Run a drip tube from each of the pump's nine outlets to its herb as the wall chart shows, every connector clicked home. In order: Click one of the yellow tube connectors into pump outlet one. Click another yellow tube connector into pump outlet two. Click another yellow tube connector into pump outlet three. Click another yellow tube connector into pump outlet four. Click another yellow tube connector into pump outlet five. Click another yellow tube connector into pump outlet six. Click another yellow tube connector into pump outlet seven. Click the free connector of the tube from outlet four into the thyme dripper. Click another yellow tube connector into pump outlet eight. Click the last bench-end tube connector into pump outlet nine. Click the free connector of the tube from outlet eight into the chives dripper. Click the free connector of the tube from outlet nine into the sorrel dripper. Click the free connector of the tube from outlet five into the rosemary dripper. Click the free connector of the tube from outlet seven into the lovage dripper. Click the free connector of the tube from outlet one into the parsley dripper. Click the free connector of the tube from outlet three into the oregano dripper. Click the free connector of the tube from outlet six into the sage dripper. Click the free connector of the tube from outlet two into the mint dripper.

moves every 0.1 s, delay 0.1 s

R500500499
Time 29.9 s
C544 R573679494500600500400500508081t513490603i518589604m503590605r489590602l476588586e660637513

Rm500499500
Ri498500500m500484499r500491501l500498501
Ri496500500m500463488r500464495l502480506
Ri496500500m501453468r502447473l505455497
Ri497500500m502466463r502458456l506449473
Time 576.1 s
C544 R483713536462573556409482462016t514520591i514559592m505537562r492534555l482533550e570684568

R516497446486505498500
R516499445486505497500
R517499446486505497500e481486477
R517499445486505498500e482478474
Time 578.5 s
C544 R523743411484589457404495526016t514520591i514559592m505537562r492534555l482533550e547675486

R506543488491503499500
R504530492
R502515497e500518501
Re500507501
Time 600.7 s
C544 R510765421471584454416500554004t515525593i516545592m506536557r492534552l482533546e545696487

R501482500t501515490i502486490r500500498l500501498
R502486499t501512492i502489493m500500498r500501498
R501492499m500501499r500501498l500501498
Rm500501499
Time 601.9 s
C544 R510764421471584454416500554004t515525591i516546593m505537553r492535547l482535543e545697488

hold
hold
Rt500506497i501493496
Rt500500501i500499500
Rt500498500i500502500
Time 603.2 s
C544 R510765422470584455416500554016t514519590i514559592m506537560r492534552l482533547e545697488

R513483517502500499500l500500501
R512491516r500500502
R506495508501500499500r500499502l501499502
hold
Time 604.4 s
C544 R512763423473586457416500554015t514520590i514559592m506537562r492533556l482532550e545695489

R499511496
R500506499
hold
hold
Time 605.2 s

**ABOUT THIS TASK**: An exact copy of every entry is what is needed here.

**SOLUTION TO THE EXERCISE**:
Run a drip tube from each of the pump's nine outlets to its herb as the wall chart shows, every connector clicked home. In order: Click one of the yellow tube connectors into pump outlet one. Click another yellow tube connector into pump outlet two. Click another yellow tube connector into pump outlet three. Click another yellow tube connector into pump outlet four. Click another yellow tube connector into pump outlet five. Click another yellow tube connector into pump outlet six. Click another yellow tube connector into pump outlet seven. Click the free connector of the tube from outlet four into the thyme dripper. Click another yellow tube connector into pump outlet eight. Click the last bench-end tube connector into pump outlet nine. Click the free connector of the tube from outlet eight into the chives dripper. Click the free connector of the tube from outlet nine into the sorrel dripper. Click the free connector of the tube from outlet five into the rosemary dripper. Click the free connector of the tube from outlet seven into the lovage dripper. Click the free connector of the tube from outlet one into the parsley dripper. Click the free connector of the tube from outlet three into the oregano dripper. Click the free connector of the tube from outlet six into the sage dripper. Click the free connector of the tube from outlet two into the mint dripper.

moves every 0.1 s, delay 0.1 s

R500500499
Time 29.9 s
C544 R573679494500600500400500508081t513490603i518589604m503590605r489590602l476588586e660637513

Rm500499500
Ri498500500m500484499r500491501l500498501
Ri496500500m500463488r500464495l502480506
Ri496500500m501453468r502447473l505455497
Ri497500500m502466463r502458456l506449473
Time 576.1 s
C544 R483713536462573556409482462016t514520591i514559592m505537562r492534555l482533550e570684568

R516497446486505498500
R516499445486505497500
R517499446486505497500e481486477
R517499445486505498500e482478474
Time 578.5 s
C544 R523743411484589457404495526016t514520591i514559592m505537562r492534555l482533550e547675486

R506543488491503499500
R504530492
R502515497e500518501
Re500507501
Time 600.7 s
C544 R510765421471584454416500554004t515525593i516545592m506536557r492534552l482533546e545696487

R501482500t501515490i502486490r500500498l500501498
R502486499t501512492i502489493m500500498r500501498
R501492499m500501499r500501498l500501498
Rm500501499
Time 601.9 s
C544 R510764421471584454416500554004t515525591i516546593m505537553r492535547l482535543e545697488

hold
hold
Rt500506497i501493496
Rt500500501i500499500
Rt500498500i500502500
Time 603.2 s
C544 R510765422470584455416500554016t514519590i514559592m506537560r492534552l482533547e545697488

R513483517502500499500l500500501
R512491516r500500502
R506495508501500499500r500499502l501499502
hold
Time 604.4 s
C544 R512763423473586457416500554015t514520590i514559592m506537562r492533556l482532550e545695489

R499511496
R500506499
hold
hold
Time 605.2 s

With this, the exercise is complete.